KEY LARGO, FL. Back in April 2026, state inspectors walked into Calusa Restaurant at Baker's Cay Resort on the Overseas Highway and documented that the kitchen had no verified procedures in place to destroy parasites in fish, a requirement that exists specifically to protect customers eating undercooked or raw seafood. That violation, combined with a failure to maintain proper shellfish identification records, meant that anyone who ordered raw oysters, clams, or a lightly seared fish dish that day had no assurance of where the seafood came from or whether it had been handled safely.
The April 8 inspection produced 11 high-severity violations and 3 intermediate violations. The restaurant was not emergency-closed.
What Inspectors Found
The parasite destruction failure was not the only serious food safety breakdown documented that day. Inspectors also cited the restaurant for inadequate shell stock identification records, meaning there was no reliable paper trail for the oysters, clams, or mussels being served. If a customer had gotten sick, there would have been no way to trace the shellfish back to its source.
Inspectors found that employees were not properly reporting illness symptoms, and that handwashing was both inadequate and performed with improper technique. Two separate high-severity violations covered handwashing, one for failing to wash often enough and one for washing incorrectly, meaning the handwashing that did occur may not have removed pathogens at all.

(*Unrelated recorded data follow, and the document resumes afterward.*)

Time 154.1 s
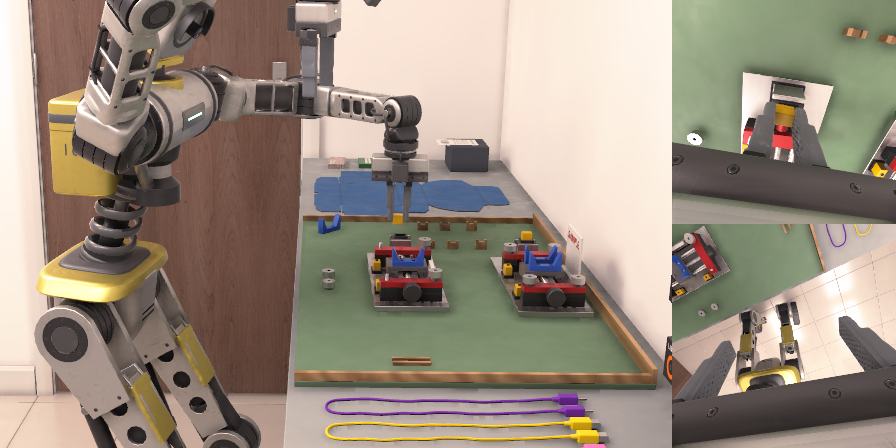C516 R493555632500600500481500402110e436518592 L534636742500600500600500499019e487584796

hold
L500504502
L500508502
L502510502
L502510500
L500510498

Food contact surfaces were not properly cleaned or sanitized. Time was not being used correctly as a public health control, meaning food was allowed to sit in the bacterial growth temperature range without a documented time limit. There was no consumer advisory on the menu for raw or undercooked foods.
Two separate violations covered chemical storage: toxic chemicals were improperly stored or labeled, and toxic substances were improperly identified, stored, or used. Both categories were flagged as high-severity on the same inspection.

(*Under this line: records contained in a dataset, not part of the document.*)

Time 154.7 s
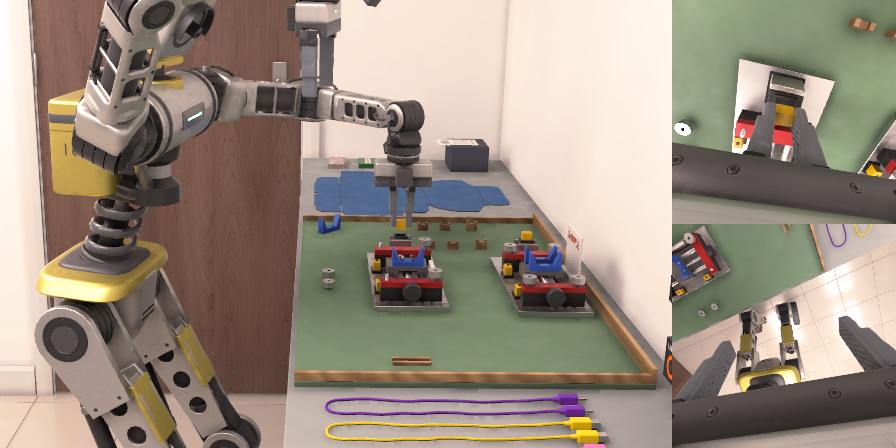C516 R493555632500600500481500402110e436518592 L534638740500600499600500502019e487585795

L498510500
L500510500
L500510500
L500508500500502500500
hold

The three intermediate violations covered single-use items being reused, inadequate ventilation and lighting, and improper use of wiping cloths.
What These Violations Mean
The parasite destruction violation is one of the most direct physical risks in the inspection record. Without verified freezing or cooking protocols, parasites including Anisakis roundworm and tapeworm larvae can survive in fish and cause serious illness in anyone who eats it. A resort restaurant serving seafood on the Florida Keys, where raw and lightly cooked fish dishes are common, carries particular exposure on this violation.
The shellfish traceability failure compounds that risk. Shellfish are among the highest-risk foods served in restaurants because they are often consumed raw or barely cooked. The tagging and record-keeping system for shell stock exists so that, when a customer gets sick, public health officials can identify the harvest location and pull product from other restaurants before more people are affected. Without those records, that chain breaks entirely.
The illness reporting and handwashing violations together describe a kitchen where sick employees had no clear obligation to disclose symptoms and where hand hygiene, even when attempted, was not being done correctly. Norovirus, the leading cause of foodborne illness outbreaks in restaurant settings, spreads almost entirely through this route. A single symptomatic employee with poor handwashing habits can expose dozens of customers in a single service.
Two high-severity chemical violations on the same inspection, one for storage and labeling and one for identification and use, indicate that cleaning and sanitizing chemicals were not being properly segregated from food preparation areas or clearly marked. Improperly labeled chemicals near food or food contact surfaces create a direct contamination risk that can cause acute illness with no warning.
The Longer Record
Calusa Restaurant: Inspection History
The April 8, 2026 inspection was not an anomaly. Across 23 inspections on record, Calusa Restaurant has accumulated 225 total violations. The facility has never been emergency-closed.
The pattern of high-severity violations stretches back through every inspection year in the record. In March 2023, inspectors found 11 high-severity violations, the same count as April 2026. In December 2024, they found 10 high-severity violations. In April 2025, another 10 high-severity violations. The restaurant has not had a single inspection in the available record that came back clean.
The follow-up inspection on April 9, the day after the April 8 findings, showed 1 high-severity violation still present. That means at least one serious problem documented during the original inspection had not been corrected by the next morning.
In the three years of inspection history available, the restaurant has cycled between moderate and severe violation counts without ever reaching a clean inspection. The facility has accumulated those 225 violations across 23 inspections without triggering an emergency closure.
After 11 high-severity violations on April 8, 2026, Calusa Restaurant at Baker's Cay Resort remained open for business.